Bruce Willis in "Lucky Number Slevin"

Near the beginning of Lucky Number Slevin, international assassin Goodkat (Bruce Willis) describes a criminal working method he calls the “Kansas City shuffle.” It works on this simple premise: Everybody looks right, you look left.

That probably works great, as long as you’re done with whatever it is you’re doing before everybody else turns left too. As written by a young man named Jason Smilovic, who was 25 when he first had the idea, Slevin is a comic thriller that is a lot less clever than it thinks it is.

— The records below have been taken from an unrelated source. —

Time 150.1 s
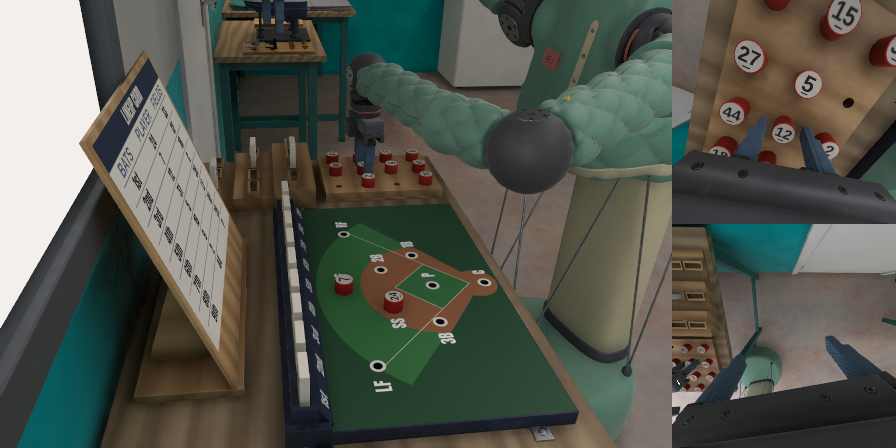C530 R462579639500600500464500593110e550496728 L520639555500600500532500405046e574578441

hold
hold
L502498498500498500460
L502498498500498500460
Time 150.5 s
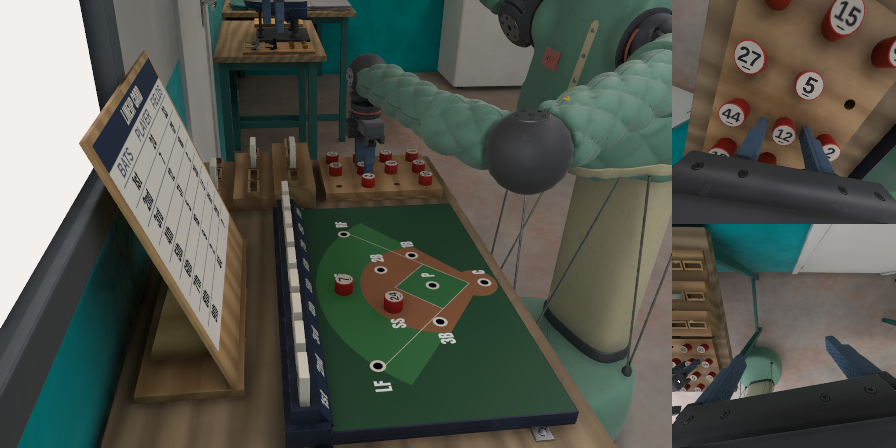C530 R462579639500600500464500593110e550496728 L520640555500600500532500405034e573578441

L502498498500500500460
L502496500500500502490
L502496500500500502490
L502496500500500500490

It’s a shaggy-dog revenge story made to appear complicated by presenting the early parts of it out of chronological order. This involves a lot of murders lumped together in a gruesome montage that succeeds in confusing us for awhile. But by the time the film decides to explain itself to us, we’re already ahead of it, having figured out the main plot twist and looking back to see if there are any real surprises coming up.

I’ll tell you now: There aren’t. When characters note how much the story reminds them of James Bond or Hitchcock’s North by Northwest, you shudder to think that writer Smilovic not only believes this but believes it so strongly that he’s willing to brag about it.

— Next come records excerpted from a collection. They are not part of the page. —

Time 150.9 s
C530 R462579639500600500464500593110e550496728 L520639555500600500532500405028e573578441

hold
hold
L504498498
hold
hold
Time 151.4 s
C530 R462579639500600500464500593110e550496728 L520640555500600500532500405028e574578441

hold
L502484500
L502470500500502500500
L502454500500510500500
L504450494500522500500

That aside, Slevin is still a mixed bag. The comic elements alternate between Tarantinoesquely dark and annoyingly silly. (Far too much of the dialogue sounds like Abbott and Costello routines.) It’s worth seeing primarily for a lot of good actors enjoying themselves with overripe dialogue and unrepentant villany. Chief among these are Morgan Freeman and Ben Kingsley—sorry, I meant Sir Ben Kingsley—as former friends, now competing Manhattan crime lords who glare at each other from penthouses atop West 12th Street. They get to act one scene together, tied up back to back and only able to see each other’s head, that is fun to watch.

There’s also Stanley Tucci and Danny Aiello; Mykelti Williamson in a brief but enjoyably preposterous bit as a thug who seems to have fake buck teeth and cheeks stuffed with cotton; and Robert Forrester in what looks suspiciously like a role added at the last minute to explain loose ends to the audience.

On the other hand, the film’s star is Josh Hartnett, whose main skill as an actor is projecting a smugness that is highly unbecoming as well as ill-suited to a character who is supposed to be an innocent caught up in a criminal enterprise. (It’s exacerbated by the unfortunate costuming decision to have him spend the first third of the film clad only in a towel wrapped below his hips, just above where his pubic hair would start, presuming that he has any.) The director is Paul McGuigan, who after the raucous Irvine Welsh adaptation The Acid House seems to have settled into a career as the poor man’s Guy Ritchie. His touch in the film is less evident that that of the production designer, who apparently owns a wallpaper warehouse filled with rolls left over from 1977.

For what it’s worth, while the film was primarily shot in Montreal, the race track scenes in the early part of the movie were filmed in Fort Erie.